沖縄戦「集団自決」教科書問題10年目の節目で集会:沖縄

 2006年度高校教科書検定(2007年3月結果公表)では、沖縄戦の「集団自決」(強制集団死)をめぐる日本史教科書での記述について、「日本軍の強制・関与」を示す記述に検定意見が付いて削除・修正させられた事件が問題になり、沖縄県の住民や教育関係者などから厳しい批判が起きた。2007年9月29日には沖縄県で、教科書検定内容の撤回を求める県民大集会も開かれた。

 県民大集会から10年目にあたる2017年9月29日、あらためて教科書問題を振り返る集会が沖縄県浦添市で開かれた。

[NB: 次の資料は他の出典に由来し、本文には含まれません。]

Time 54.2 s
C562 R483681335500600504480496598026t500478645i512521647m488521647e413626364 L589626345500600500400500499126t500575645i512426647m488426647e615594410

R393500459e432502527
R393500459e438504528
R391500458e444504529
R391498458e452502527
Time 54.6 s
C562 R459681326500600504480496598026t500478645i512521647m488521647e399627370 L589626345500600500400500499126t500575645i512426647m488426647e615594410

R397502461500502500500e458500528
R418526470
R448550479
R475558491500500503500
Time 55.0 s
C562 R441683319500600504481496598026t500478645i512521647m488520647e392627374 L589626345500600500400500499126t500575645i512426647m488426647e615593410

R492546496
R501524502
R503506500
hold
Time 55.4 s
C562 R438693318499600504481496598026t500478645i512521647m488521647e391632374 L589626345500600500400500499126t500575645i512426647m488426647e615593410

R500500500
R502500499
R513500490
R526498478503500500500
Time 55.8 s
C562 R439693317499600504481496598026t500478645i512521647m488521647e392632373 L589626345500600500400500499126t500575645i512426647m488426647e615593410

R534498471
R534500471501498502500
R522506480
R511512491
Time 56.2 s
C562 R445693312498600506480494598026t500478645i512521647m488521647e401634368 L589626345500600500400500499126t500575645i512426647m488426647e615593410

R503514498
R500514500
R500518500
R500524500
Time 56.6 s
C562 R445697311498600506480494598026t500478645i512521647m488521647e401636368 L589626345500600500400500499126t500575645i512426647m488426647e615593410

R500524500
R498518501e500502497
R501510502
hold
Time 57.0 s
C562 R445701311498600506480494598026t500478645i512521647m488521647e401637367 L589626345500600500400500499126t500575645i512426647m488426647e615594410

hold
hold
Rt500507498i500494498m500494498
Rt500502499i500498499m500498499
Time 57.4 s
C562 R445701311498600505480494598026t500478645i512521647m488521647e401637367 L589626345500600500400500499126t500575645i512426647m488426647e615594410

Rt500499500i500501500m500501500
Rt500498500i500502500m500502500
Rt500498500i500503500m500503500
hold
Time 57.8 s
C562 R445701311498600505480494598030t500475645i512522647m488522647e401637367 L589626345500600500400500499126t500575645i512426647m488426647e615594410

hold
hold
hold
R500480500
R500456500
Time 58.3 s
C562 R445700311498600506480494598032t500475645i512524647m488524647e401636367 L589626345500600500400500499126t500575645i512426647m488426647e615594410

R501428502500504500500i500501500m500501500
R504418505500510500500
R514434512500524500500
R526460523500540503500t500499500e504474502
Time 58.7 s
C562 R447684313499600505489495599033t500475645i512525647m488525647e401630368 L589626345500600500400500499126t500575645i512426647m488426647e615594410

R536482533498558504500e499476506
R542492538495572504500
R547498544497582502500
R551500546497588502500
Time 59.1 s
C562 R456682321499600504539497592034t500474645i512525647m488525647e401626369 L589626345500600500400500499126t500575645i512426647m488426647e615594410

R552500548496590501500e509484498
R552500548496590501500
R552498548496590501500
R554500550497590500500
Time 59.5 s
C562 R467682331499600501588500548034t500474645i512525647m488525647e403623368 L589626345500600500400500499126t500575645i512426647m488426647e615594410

 この教科書問題は10年たったが、当時の検定意見は撤回されていない。中学校社会科歴史教科書にも当時の検定意見の内容が波及する形になり、中学校・高校教科書ともに、軍の命令を直接示す記述を記載できない状況が続いている。その一方で、表現を工夫しながら、行間から軍による命令・強制を浮かび上がらせようとしている教科書もいくつかある。

 この日に開かれた集会では、「集団自決」で生き残った人や、学徒動員で従軍看護婦に動員された人が、自らの沖縄戦の経験を話した。

 教科書記述を後退させることは不適切である。この問題は10年越しの問題となっているが、解決まで粘り強く取り組む必要がある。